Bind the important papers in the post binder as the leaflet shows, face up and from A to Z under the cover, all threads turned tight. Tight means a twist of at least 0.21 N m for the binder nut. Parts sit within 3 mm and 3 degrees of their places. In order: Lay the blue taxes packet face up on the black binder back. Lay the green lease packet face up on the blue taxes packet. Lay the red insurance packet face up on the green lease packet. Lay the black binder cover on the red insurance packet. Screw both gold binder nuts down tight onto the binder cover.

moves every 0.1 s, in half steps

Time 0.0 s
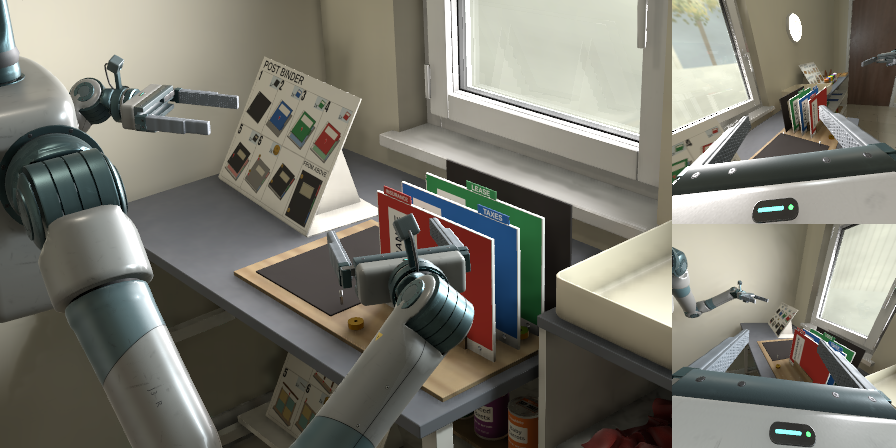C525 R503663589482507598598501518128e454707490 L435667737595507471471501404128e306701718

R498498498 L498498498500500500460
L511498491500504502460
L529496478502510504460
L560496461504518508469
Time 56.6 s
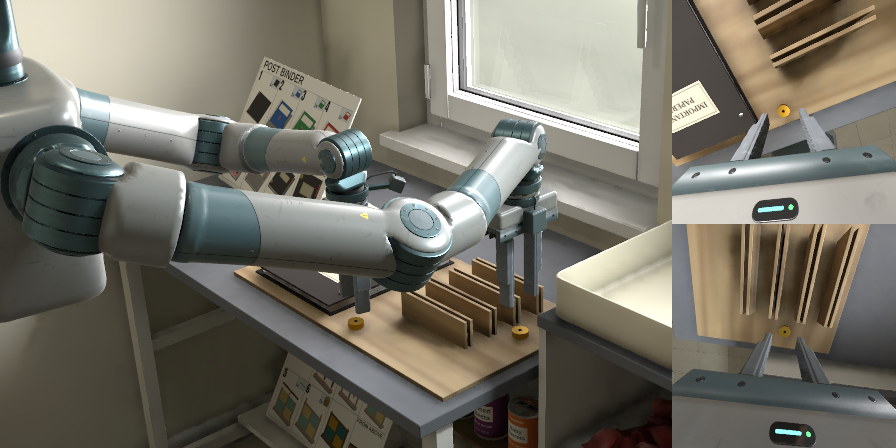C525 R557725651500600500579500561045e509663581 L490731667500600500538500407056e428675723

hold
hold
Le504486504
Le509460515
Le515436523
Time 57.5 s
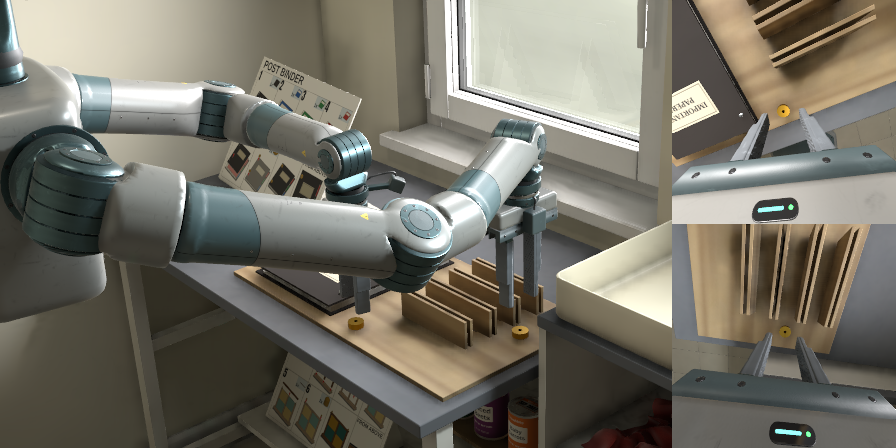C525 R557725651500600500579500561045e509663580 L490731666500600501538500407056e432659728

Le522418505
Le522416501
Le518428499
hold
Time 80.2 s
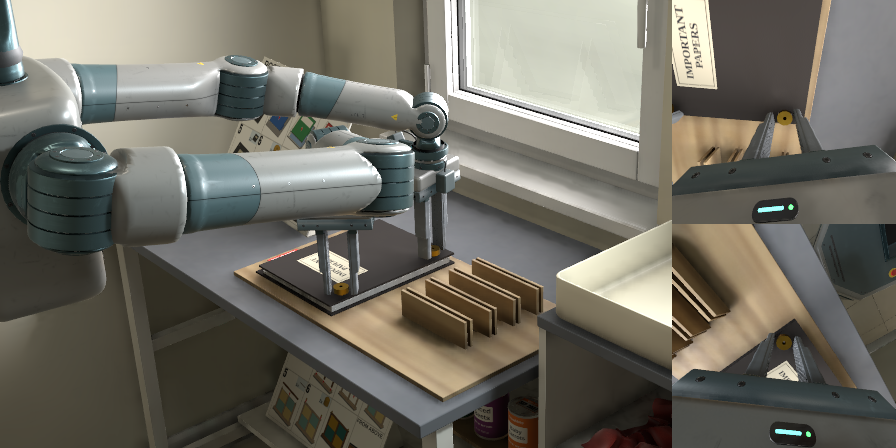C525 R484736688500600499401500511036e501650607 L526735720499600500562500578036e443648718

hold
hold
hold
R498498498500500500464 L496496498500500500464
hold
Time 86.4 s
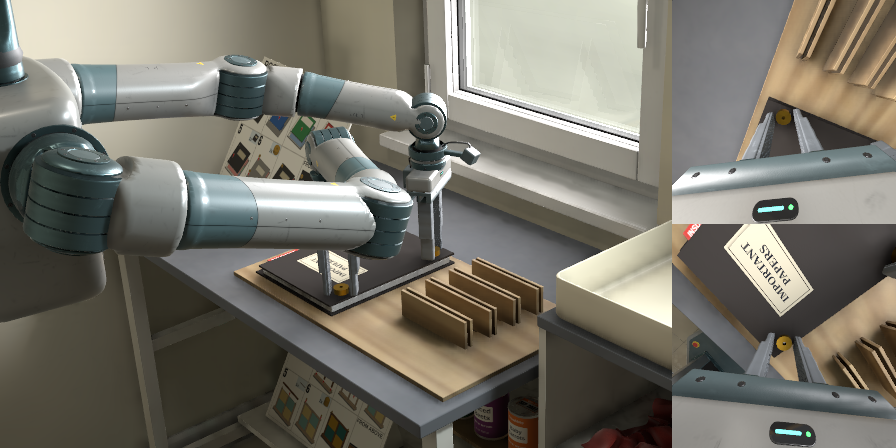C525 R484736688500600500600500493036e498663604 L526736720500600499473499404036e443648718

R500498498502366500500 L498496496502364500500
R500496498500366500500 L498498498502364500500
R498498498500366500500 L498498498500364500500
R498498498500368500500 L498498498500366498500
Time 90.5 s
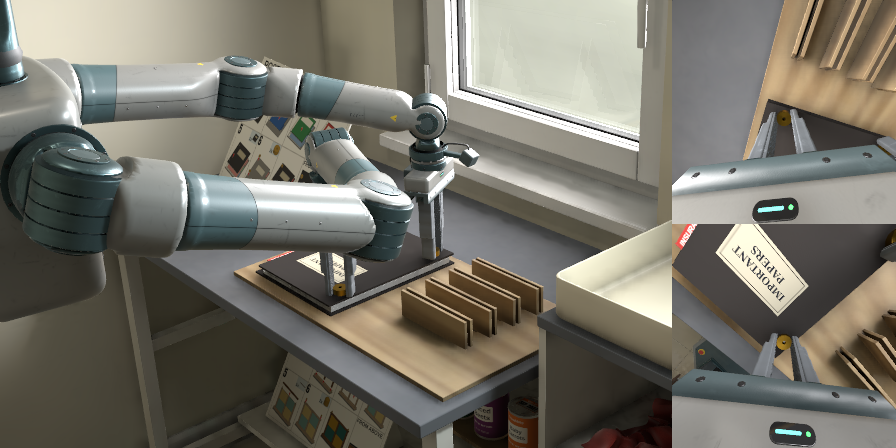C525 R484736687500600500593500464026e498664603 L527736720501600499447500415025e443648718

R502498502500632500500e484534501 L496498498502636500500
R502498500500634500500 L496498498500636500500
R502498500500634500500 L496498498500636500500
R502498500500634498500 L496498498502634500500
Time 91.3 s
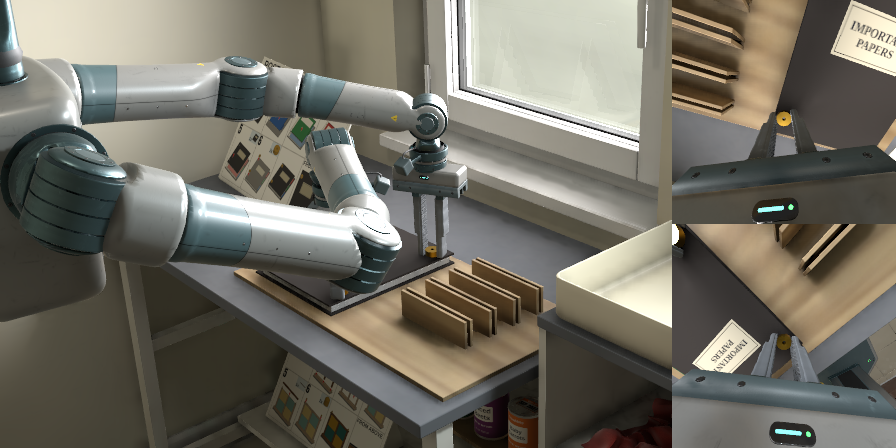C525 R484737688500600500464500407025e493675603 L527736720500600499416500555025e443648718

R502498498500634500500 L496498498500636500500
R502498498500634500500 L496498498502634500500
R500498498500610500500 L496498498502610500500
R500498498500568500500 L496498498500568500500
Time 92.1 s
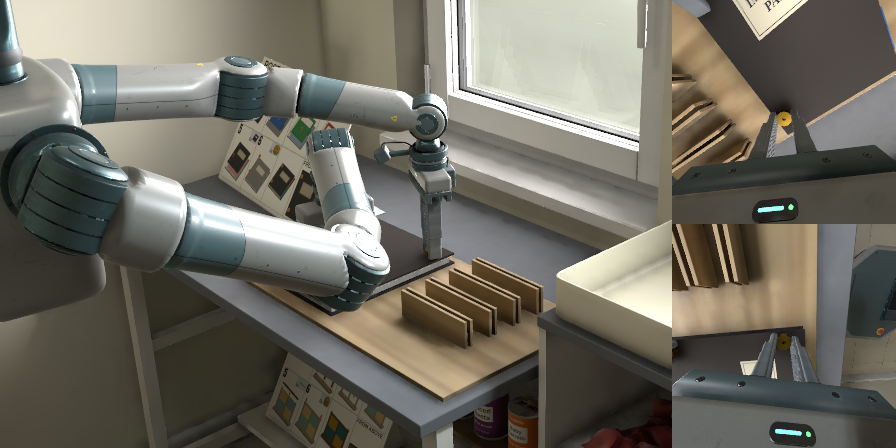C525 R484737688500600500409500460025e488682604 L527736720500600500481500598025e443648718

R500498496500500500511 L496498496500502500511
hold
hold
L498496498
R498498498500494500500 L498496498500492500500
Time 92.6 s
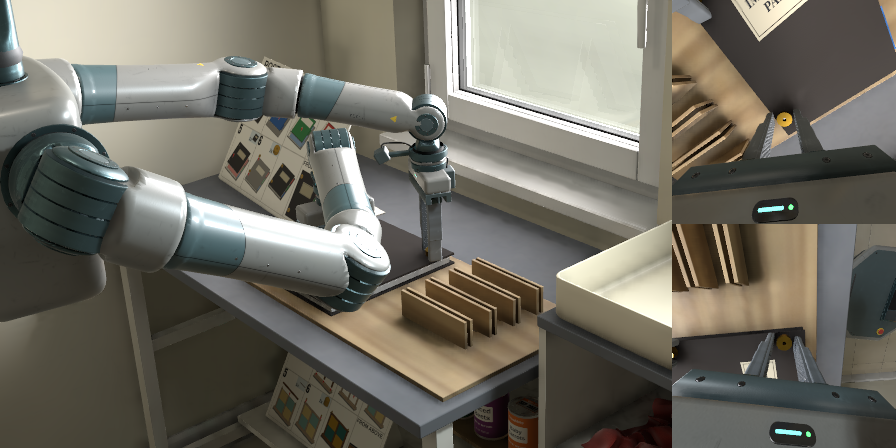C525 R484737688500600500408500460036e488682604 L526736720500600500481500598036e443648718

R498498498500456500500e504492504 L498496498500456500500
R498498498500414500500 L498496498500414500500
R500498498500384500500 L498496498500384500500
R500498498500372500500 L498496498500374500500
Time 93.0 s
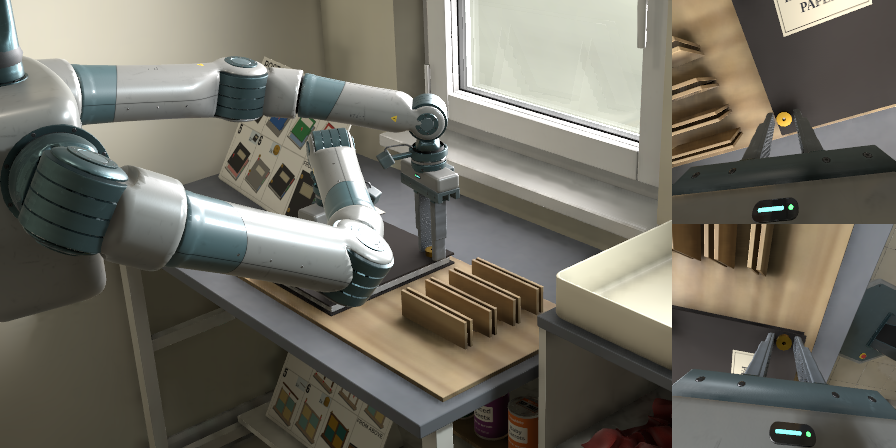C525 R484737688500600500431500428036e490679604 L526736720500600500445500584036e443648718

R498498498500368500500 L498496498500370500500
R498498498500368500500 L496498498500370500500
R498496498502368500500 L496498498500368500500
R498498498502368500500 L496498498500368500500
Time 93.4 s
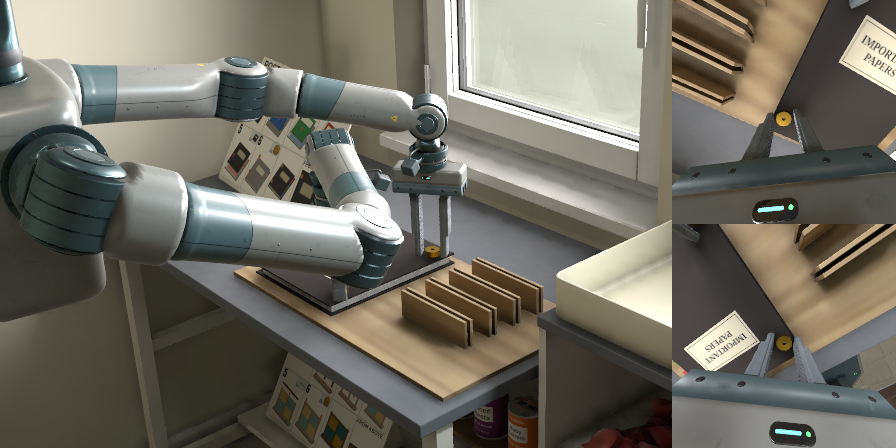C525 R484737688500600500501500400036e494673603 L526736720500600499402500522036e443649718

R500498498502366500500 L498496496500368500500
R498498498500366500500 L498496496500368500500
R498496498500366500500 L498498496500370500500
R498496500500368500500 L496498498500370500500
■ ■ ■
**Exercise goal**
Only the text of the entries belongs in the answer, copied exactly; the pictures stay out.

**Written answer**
Bind the important papers in the post binder as the leaflet shows, face up and from A to Z under the cover, all threads turned tight. Tight means a twist of at least 0.21 N m for the binder nut. Parts sit within 3 mm and 3 degrees of their places. In order: Lay the blue taxes packet face up on the black binder back. Lay the green lease packet face up on the blue taxes packet. Lay the red insurance packet face up on the green lease packet. Lay the black binder cover on the red insurance packet. Screw both gold binder nuts down tight onto the binder cover.

moves every 0.1 s, in half steps

Time 0.0 s
C525 R503663589482507598598501518128e454707490 L435667737595507471471501404128e306701718

R498498498 L498498498500500500460
L511498491500504502460
L529496478502510504460
L560496461504518508469
Time 56.6 s
C525 R557725651500600500579500561045e509663581 L490731667500600500538500407056e428675723

hold
hold
Le504486504
Le509460515
Le515436523
Time 57.5 s
C525 R557725651500600500579500561045e509663580 L490731666500600501538500407056e432659728

Le522418505
Le522416501
Le518428499
hold
Time 80.2 s
C525 R484736688500600499401500511036e501650607 L526735720499600500562500578036e443648718

hold
hold
hold
R498498498500500500464 L496496498500500500464
hold
Time 86.4 s
C525 R484736688500600500600500493036e498663604 L526736720500600499473499404036e443648718

R500498498502366500500 L498496496502364500500
R500496498500366500500 L498498498502364500500
R498498498500366500500 L498498498500364500500
R498498498500368500500 L498498498500366498500
Time 90.5 s
C525 R484736687500600500593500464026e498664603 L527736720501600499447500415025e443648718

R502498502500632500500e484534501 L496498498502636500500
R502498500500634500500 L496498498500636500500
R502498500500634500500 L496498498500636500500
R502498500500634498500 L496498498502634500500
Time 91.3 s
C525 R484737688500600500464500407025e493675603 L527736720500600499416500555025e443648718

R502498498500634500500 L496498498500636500500
R502498498500634500500 L496498498502634500500
R500498498500610500500 L496498498502610500500
R500498498500568500500 L496498498500568500500
Time 92.1 s
C525 R484737688500600500409500460025e488682604 L527736720500600500481500598025e443648718

R500498496500500500511 L496498496500502500511
hold
hold
L498496498
R498498498500494500500 L498496498500492500500
Time 92.6 s
C525 R484737688500600500408500460036e488682604 L526736720500600500481500598036e443648718

R498498498500456500500e504492504 L498496498500456500500
R498498498500414500500 L498496498500414500500
R500498498500384500500 L498496498500384500500
R500498498500372500500 L498496498500374500500
Time 93.0 s
C525 R484737688500600500431500428036e490679604 L526736720500600500445500584036e443648718

R498498498500368500500 L498496498500370500500
R498498498500368500500 L496498498500370500500
R498496498502368500500 L496498498500368500500
R498498498502368500500 L496498498500368500500
Time 93.4 s
C525 R484737688500600500501500400036e494673603 L526736720500600499402500522036e443649718

R500498498502366500500 L498496496500368500500
R498498498500366500500 L498496496500368500500
R498496498500366500500 L498498496500370500500
R498496500500368500500 L496498498500370500500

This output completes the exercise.